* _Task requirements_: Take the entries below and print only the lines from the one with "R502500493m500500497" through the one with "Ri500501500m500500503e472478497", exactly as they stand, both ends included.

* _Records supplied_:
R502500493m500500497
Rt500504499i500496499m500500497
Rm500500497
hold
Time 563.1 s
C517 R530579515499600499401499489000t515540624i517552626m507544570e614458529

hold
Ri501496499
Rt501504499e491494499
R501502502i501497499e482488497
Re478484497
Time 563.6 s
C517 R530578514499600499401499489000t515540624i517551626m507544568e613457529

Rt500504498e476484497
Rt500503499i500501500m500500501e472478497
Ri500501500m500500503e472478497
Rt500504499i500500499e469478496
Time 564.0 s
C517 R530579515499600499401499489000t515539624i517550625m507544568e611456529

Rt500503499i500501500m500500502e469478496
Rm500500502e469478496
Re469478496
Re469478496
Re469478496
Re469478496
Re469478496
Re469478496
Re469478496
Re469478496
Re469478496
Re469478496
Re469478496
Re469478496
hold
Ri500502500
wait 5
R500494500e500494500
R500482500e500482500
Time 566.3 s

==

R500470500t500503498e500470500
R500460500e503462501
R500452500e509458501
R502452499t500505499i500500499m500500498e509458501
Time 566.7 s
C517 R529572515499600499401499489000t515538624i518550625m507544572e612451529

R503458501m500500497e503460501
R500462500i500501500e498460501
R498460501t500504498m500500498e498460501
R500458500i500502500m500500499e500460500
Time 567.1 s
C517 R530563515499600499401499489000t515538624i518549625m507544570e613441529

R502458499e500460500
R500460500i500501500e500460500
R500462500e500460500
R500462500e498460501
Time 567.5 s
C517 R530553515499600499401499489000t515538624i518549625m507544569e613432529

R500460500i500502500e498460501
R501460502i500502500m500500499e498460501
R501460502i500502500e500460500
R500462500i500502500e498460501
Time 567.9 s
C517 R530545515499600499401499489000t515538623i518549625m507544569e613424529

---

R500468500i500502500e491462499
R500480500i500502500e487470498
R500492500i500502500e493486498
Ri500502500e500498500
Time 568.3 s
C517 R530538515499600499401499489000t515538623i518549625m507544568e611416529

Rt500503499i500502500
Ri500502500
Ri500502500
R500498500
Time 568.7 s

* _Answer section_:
R502500493m500500497
Rt500504499i500496499m500500497
Rm500500497
hold
Time 563.1 s
C517 R530579515499600499401499489000t515540624i517552626m507544570e614458529

hold
Ri501496499
Rt501504499e491494499
R501502502i501497499e482488497
Re478484497
Time 563.6 s
C517 R530578514499600499401499489000t515540624i517551626m507544568e613457529

Rt500504498e476484497
Rt500503499i500501500m500500501e472478497
Ri500501500m500500503e472478497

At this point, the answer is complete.